You mention in the comments that you are open to other solutions outside of Excel. That being the case, I found Apple Numbers to do well with using a PDF form as a background image. This requires no outside software to modify the original PDF.

Embedding the PDF

To begin with, select the PDF you wish to use. If it is a multi-page document, I find it works best to separate the pages by copying them to individual sheets. (They can still all be printed or exported together as a single document from Numbers.)

This example uses a generic Employment Application.

Create a new Numbers document

  • Use the default blank template and delete the table if desired. Later, we will add tables that can offer far more flexibility of position over the PDF than can be done with a conventional spreadsheet table.
  • Paste your PDF onto the sheet.
  • Set the size to the Original Size using the button
  • set the position to 0x and 0y
  • Lock the image so it does not get moved again inadvertently (It can be unlocked at any time for adjustment, then re-locked)

Inspector change size

Change the Print Setup

  • Enter the Print Setup by selecting File > Print +P
  • Set the Page Margins to 0"
  • Set the Header and Footer to -.5" or -1cm

2021 Note update: Numbers currently does not accept negative values for Header and Footer.

Page Margins

Resulting printout

Overlay Tables

  • Add tables over your fields. These tables can be independent and inter-connected, meaning that tricks like merging cells is unnecessary. They can be inter-referenced for calculations just as can be done in Excel.

Tables Overlaid

Custom cells

Formatting Tables

Tables can be formatted to taste.

  • Remove borders
  • Change font colors
  • Use formulas

With a little creativity, I think you would be easily able to use Numbers to create your documents. I would recommend the creation of a template for future use if you need the same document over and over again.
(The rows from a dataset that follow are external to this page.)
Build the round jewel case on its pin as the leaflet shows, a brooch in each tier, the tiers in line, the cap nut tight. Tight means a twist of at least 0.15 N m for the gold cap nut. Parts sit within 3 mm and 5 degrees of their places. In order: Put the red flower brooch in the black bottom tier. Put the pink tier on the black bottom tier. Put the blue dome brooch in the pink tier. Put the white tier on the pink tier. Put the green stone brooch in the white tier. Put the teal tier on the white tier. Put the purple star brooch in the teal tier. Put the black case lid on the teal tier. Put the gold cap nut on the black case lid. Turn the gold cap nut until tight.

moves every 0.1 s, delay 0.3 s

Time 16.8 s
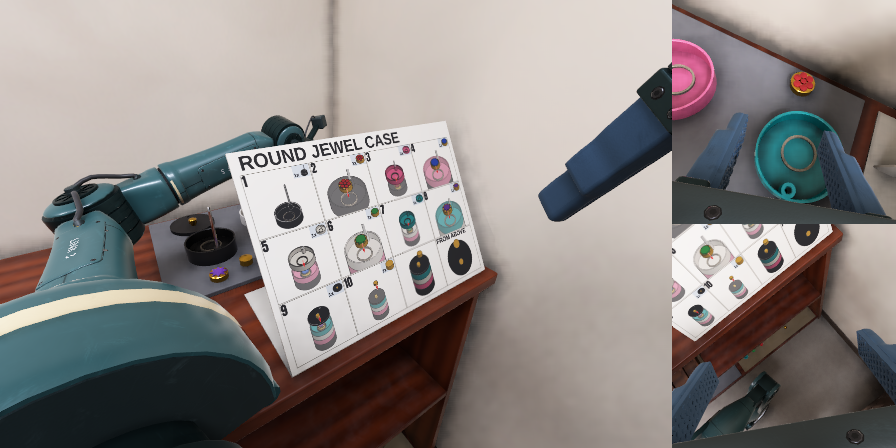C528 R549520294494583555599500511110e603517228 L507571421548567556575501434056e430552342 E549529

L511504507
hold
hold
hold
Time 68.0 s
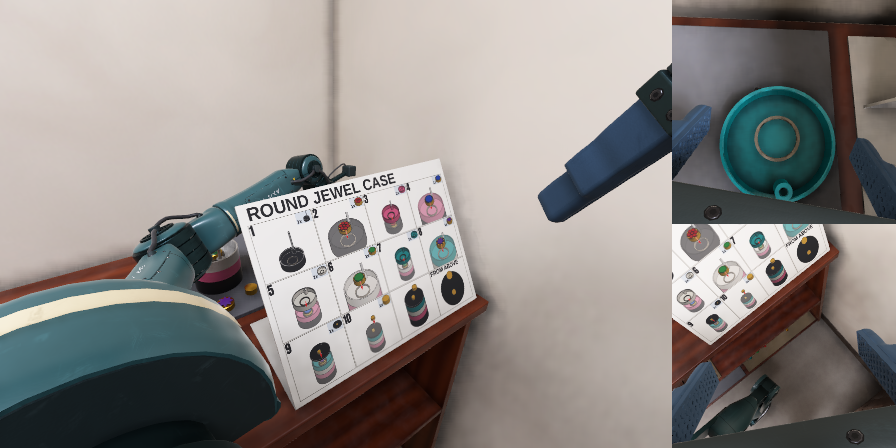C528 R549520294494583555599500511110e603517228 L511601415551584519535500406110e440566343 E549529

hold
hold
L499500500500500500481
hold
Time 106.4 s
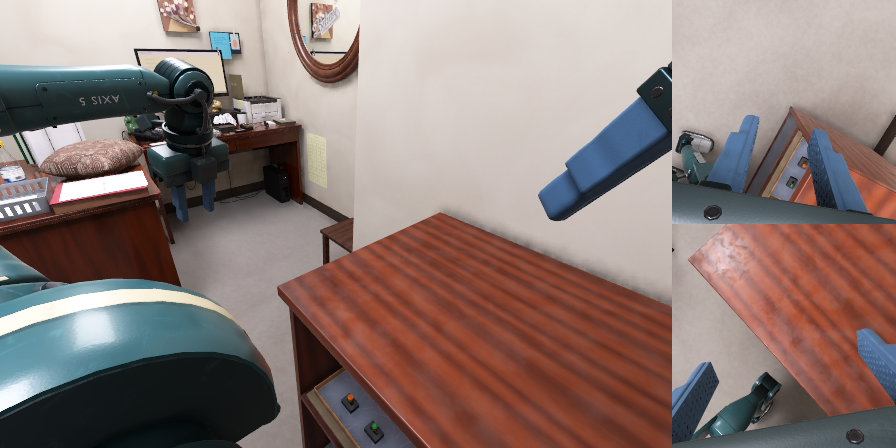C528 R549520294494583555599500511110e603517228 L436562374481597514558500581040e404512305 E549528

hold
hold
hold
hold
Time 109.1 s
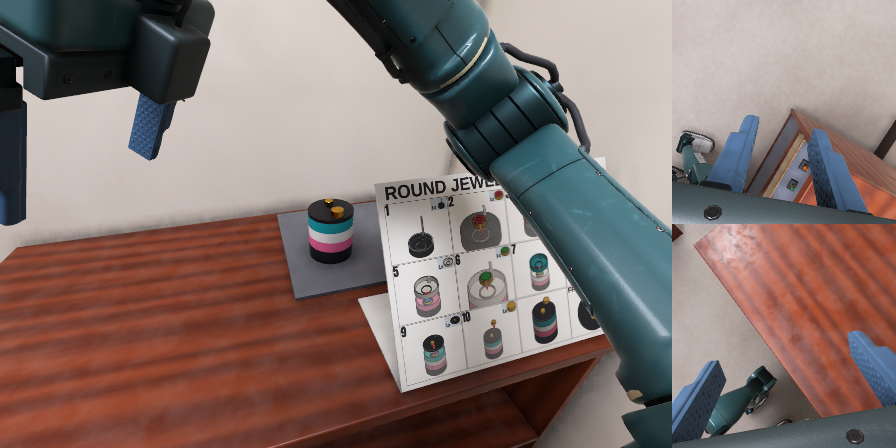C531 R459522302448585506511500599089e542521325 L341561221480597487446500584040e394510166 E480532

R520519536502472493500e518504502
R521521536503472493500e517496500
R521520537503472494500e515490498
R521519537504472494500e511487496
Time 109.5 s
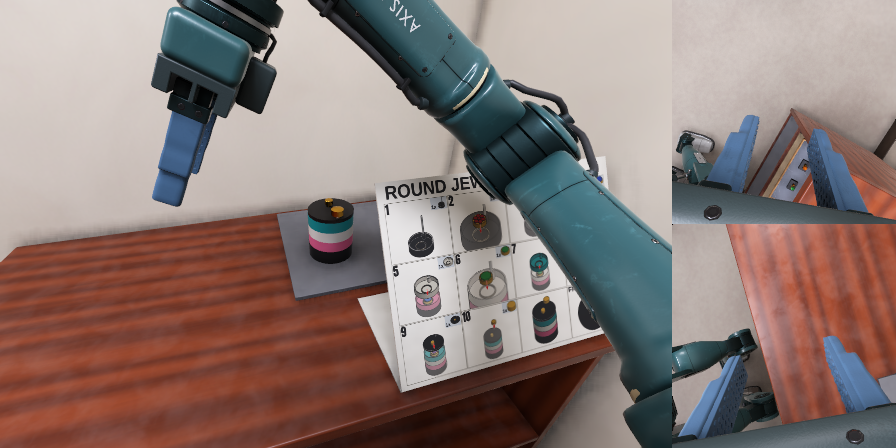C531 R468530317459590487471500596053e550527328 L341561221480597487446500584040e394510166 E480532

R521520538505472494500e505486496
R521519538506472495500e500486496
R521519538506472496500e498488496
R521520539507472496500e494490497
Tip: Saving the finished document as a PDF. Use the Print Dialog to export as a PDF rather than the PDF export feature in Numbers.

Print dialog

Resulting PDF

Finished product

  • Glad it worked!! – bjbk Sep 3 '15 at 14:01
  • how did you made Numbers allow to put negative values for Header and/or Footer!? Which version did you use? It rejects anything below zero for me and then the space is still taken by that awful white placeholders… – msciwoj Mar 18 at 18:09
  • As you can see this is a very old answer (2015) current version of Numbers unfortunately do no support the negative values for header and footer. – bjbk Mar 18 at 18:22
  • Thanks! Actually, unbelievable. I consider it an opposite of improvement what Apple did there over the years… – msciwoj Mar 18 at 19:01


Consider using ImageMagick's composite tool to combine the Excel PDF and your background image:

Use the composite program to overlap one image over another. See Command Line Processing for advice on how to structure your composite command or see below for example usages of the command.

Example Usage

We list a few examples of the composite command here to illustrate its usefulness and ease of use. To get started, lets overlay a smiley face over a rose:

composite -gravity center smile.gif  rose: rose-over.png

You will probably need to write a short script to deal with each page, but the result should be more resilient and should work across multiple versions of OS X.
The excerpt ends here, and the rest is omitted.